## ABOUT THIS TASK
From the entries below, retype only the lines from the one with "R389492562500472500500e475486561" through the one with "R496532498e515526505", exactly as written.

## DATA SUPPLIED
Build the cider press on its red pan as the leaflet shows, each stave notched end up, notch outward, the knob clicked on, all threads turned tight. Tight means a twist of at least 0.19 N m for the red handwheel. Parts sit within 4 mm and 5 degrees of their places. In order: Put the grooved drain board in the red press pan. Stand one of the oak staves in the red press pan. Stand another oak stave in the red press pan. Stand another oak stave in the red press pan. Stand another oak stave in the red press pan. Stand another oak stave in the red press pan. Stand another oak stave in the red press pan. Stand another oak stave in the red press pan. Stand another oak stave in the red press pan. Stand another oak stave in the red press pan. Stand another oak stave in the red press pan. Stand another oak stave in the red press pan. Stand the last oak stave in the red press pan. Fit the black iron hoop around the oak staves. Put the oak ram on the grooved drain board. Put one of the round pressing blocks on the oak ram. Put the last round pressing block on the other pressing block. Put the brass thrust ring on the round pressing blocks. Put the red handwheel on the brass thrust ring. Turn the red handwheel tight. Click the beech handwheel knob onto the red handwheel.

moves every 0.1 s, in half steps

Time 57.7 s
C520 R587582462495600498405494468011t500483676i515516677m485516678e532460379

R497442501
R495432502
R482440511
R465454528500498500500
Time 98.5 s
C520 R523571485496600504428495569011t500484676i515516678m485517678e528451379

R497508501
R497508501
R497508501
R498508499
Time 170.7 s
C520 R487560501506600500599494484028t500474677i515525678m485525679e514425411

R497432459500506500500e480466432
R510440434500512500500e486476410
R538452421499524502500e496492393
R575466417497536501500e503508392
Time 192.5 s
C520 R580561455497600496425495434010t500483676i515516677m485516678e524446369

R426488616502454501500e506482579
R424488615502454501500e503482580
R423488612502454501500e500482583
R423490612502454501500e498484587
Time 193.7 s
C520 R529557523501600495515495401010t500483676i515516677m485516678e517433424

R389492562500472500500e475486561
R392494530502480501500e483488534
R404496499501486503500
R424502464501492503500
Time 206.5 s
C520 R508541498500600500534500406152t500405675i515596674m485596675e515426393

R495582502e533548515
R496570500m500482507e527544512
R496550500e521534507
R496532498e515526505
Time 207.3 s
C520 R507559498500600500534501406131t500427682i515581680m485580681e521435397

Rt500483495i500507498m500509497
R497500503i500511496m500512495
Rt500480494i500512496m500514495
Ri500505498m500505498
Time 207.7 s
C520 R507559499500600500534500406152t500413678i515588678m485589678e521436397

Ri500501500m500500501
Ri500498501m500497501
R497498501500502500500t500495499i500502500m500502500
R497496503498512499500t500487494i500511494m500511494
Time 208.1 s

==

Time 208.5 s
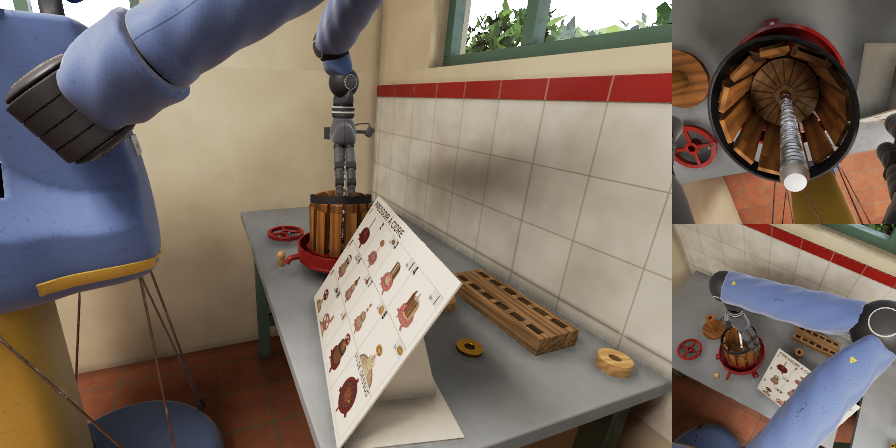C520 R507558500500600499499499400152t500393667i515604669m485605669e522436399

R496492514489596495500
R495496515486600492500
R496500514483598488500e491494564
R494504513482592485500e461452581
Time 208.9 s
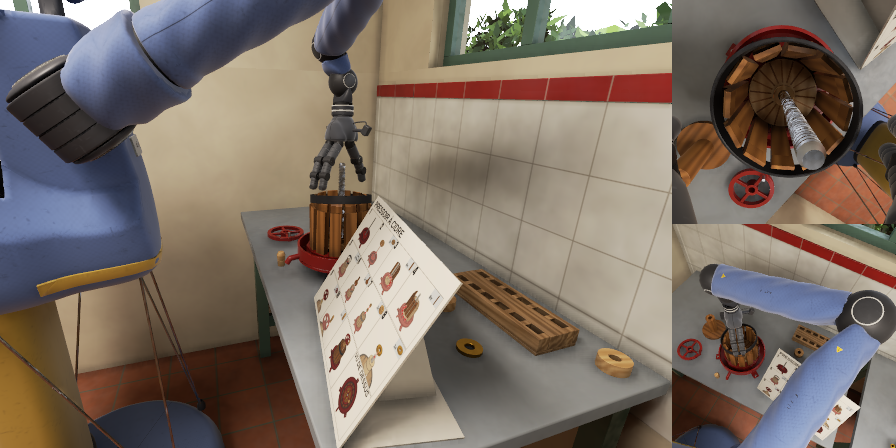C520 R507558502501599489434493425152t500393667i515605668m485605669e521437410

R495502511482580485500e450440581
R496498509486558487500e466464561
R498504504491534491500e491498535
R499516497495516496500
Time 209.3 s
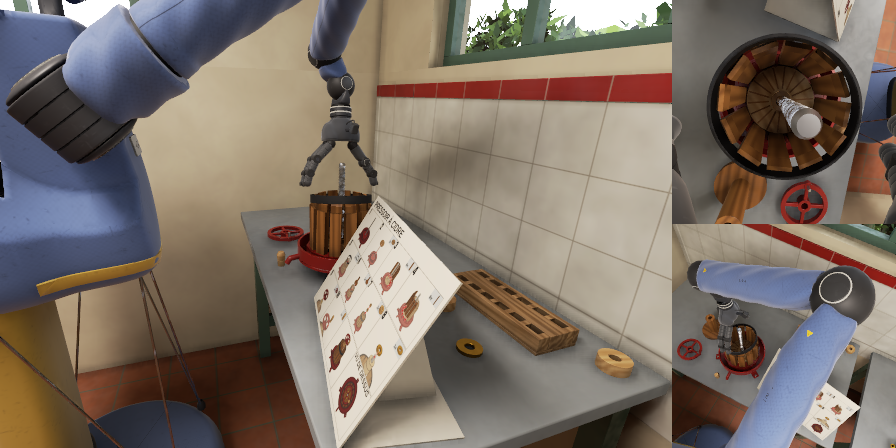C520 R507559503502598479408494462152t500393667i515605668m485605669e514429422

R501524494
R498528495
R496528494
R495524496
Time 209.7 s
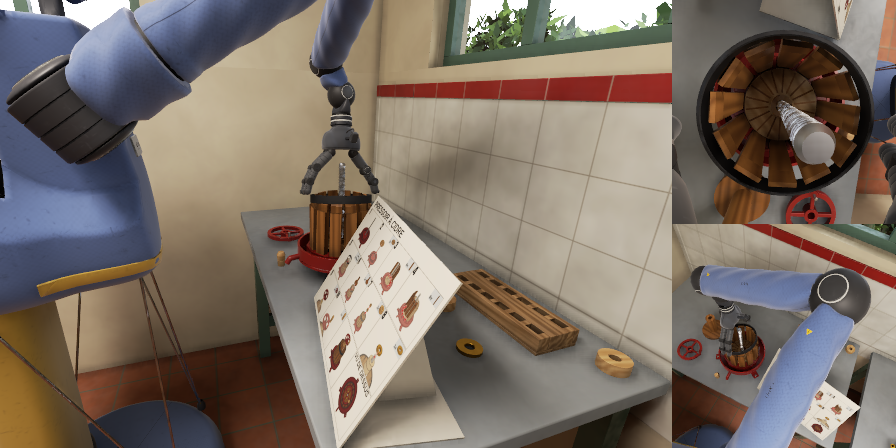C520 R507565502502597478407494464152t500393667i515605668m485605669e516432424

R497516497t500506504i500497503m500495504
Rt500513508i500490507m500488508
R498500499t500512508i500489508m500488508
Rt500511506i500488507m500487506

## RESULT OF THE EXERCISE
R389492562500472500500e475486561
R392494530502480501500e483488534
R404496499501486503500
R424502464501492503500
Time 206.5 s
C520 R508541498500600500534500406152t500405675i515596674m485596675e515426393

R495582502e533548515
R496570500m500482507e527544512
R496550500e521534507
R496532498e515526505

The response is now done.